Once meaning is geometry, hard problems become easy distance calculations. "Find documents about this question" stops being keyword matching (which fails when the document says "automobile" and the query says "car") and becomes "find the stored vectors closest to the query's vector." Similarity is computed with a simple, fast formula (commonly cosine similarity, the angle between two vectors), which is why it scales to millions of items.

This single primitive underpins a surprising amount of modern AI:

  • Semantic search — match by meaning, not exact words, so "how do I reset my password" finds a doc titled "account recovery steps."
  • Recommendations — items near things you liked are likely things you will like.
  • Clustering and deduplication — group near-identical or related content automatically.
  • Retrieval-augmented generation (RAG) — the most important use here: embed a knowledge base, embed the user's question, retrieve the closest chunks, and paste them into the prompt so the LLM answers from real, current sources instead of memory.

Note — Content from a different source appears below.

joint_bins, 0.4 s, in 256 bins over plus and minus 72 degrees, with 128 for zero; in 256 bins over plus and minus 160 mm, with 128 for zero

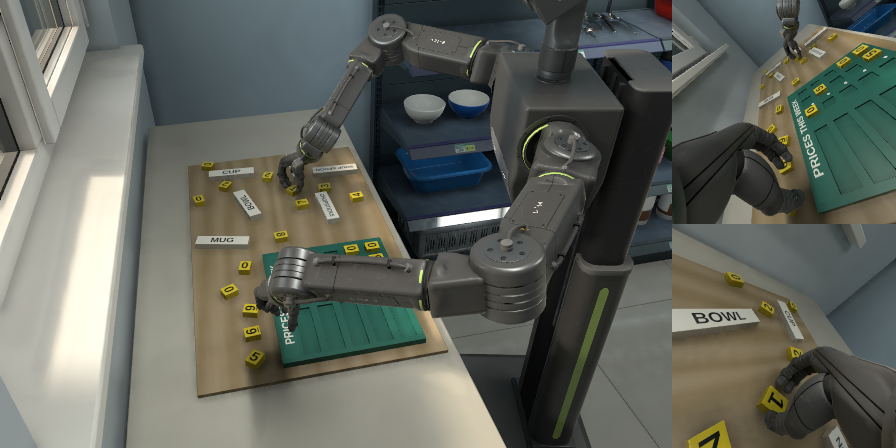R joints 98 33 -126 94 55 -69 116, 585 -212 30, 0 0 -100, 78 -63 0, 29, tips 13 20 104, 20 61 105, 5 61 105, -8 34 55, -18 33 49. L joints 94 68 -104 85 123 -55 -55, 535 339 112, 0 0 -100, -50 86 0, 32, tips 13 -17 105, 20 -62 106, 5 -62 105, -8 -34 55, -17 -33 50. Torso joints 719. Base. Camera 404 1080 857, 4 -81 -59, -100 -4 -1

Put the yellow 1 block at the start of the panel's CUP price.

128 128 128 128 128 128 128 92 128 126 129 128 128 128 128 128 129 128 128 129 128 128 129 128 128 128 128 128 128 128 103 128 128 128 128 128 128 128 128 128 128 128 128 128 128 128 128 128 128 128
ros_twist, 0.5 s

The same idea works beyond text: images, audio, code, and even users and products can be embedded, which is how "find similar images" or cross-modal "search images with a text query" work — different things share one space.

STEP 3

The famous example: directions carry meaning.

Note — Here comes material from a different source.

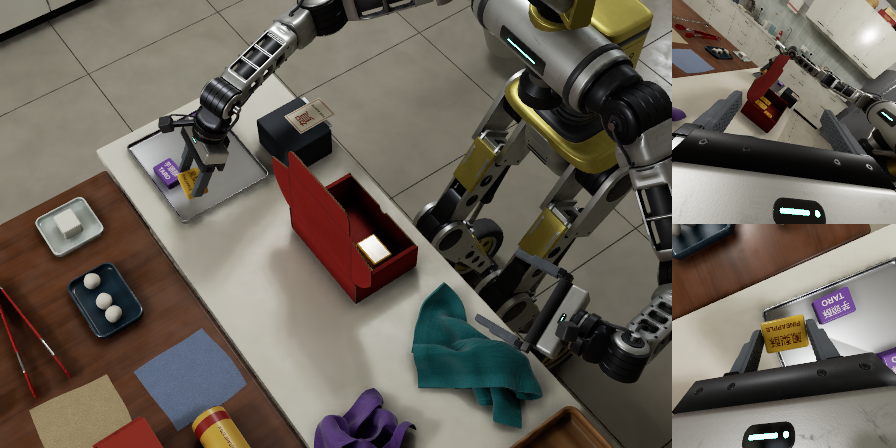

The result that made embeddings click for many people: in a well-trained word-embedding space, directions can encode relationships. The classic illustration:

vector("king") - vector("man") + vector("woman")  ≈  vector("queen")

Read it as: "start at king, remove the 'maleness' direction, add the 'femaleness' direction, and you arrive near queen." A consistent geometric offset corresponds to a real-world relationship (here, gender), and similar offsets appear for capital-of-country or singular-to-plural. This emerged from training on plain text, with no dictionary of relationships — strong evidence that the geometry genuinely captures structure, not just rough topical proximity.

Treat this as intuition, not a guarantee. Real embedding spaces are messier than the clean analogy suggests, the arithmetic does not always land exactly, and learned vectors inherit biases present in the training text. Embeddings reflect their data — including its prejudices — which matters when they drive search or recommendations.

STEP 4

Connecting it back to LLMs — and the limits.

Embeddings are not a separate gadget bolted onto LLMs; they are the language model's native input. Recall that text is split into tokens, then integers. The model's very first layer is an embedding layer that turns each token ID into a learned vector. Everything the model does afterward is geometry and arithmetic on those vectors. "Meaning as position in space" is not an analogy for how LLMs work — it is literally the first thing they do.

Two limits keep expectations calibrated. First, similarity is not truth: an embedding can place a question near a passage that is topically related but factually wrong for it; retrieval finds relevant text, not correct answers, which is why RAG still needs the LLM to read and reason, and ideally a verification step. Second, embeddings compress: collapsing rich meaning into a few hundred numbers necessarily loses nuance, so two genuinely different sentences can land suspiciously close.

The durable takeaway: embeddings convert the fuzzy human notion of "similar in meaning" into the precise machine notion of "near in space," and that one conversion is what makes search, recommendation, and retrieval-augmented generation possible at scale. When you later see a system "find relevant context," picture points in space and the nearest neighbours being pulled out — that is the whole mechanism.